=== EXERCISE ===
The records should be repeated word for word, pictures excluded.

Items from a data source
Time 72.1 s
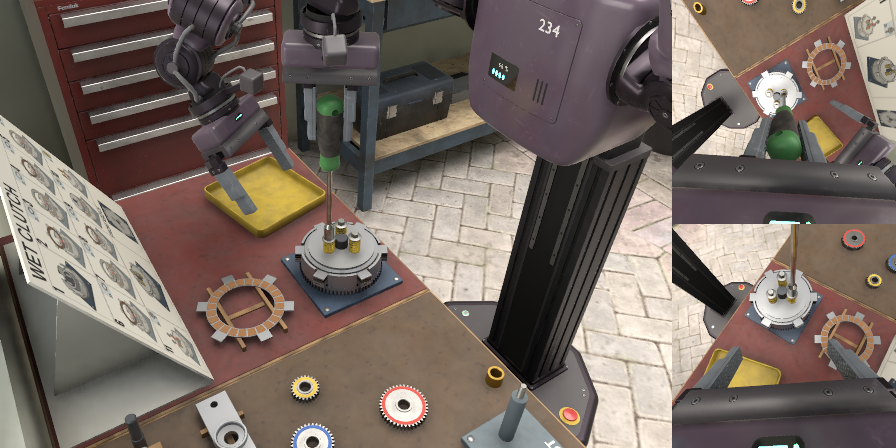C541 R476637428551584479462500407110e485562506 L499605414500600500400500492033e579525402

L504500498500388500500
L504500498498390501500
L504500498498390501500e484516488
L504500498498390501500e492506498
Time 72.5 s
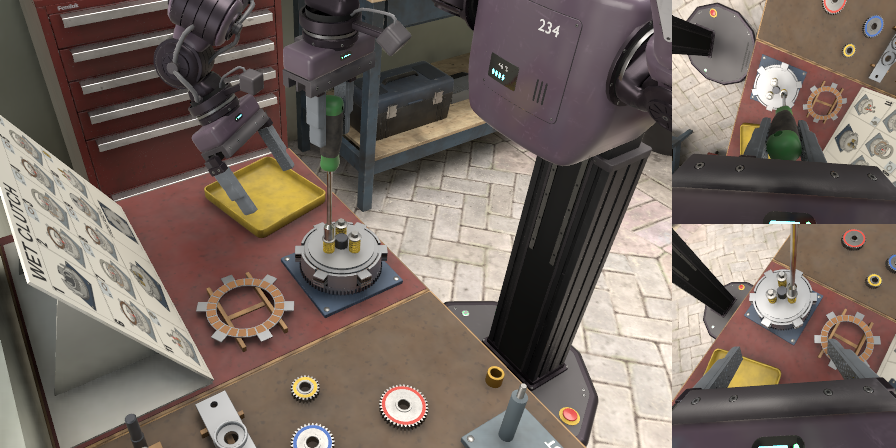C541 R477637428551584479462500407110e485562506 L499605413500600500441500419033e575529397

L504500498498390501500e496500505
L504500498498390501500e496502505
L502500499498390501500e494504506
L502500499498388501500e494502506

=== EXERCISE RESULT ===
Time 72.1 s
C541 R476637428551584479462500407110e485562506 L499605414500600500400500492033e579525402

L504500498500388500500
L504500498498390501500
L504500498498390501500e484516488
L504500498498390501500e492506498
Time 72.5 s
C541 R477637428551584479462500407110e485562506 L499605413500600500441500419033e575529397

L504500498498390501500e496500505
L504500498498390501500e496502505
L502500499498390501500e494504506
L502500499498388501500e494502506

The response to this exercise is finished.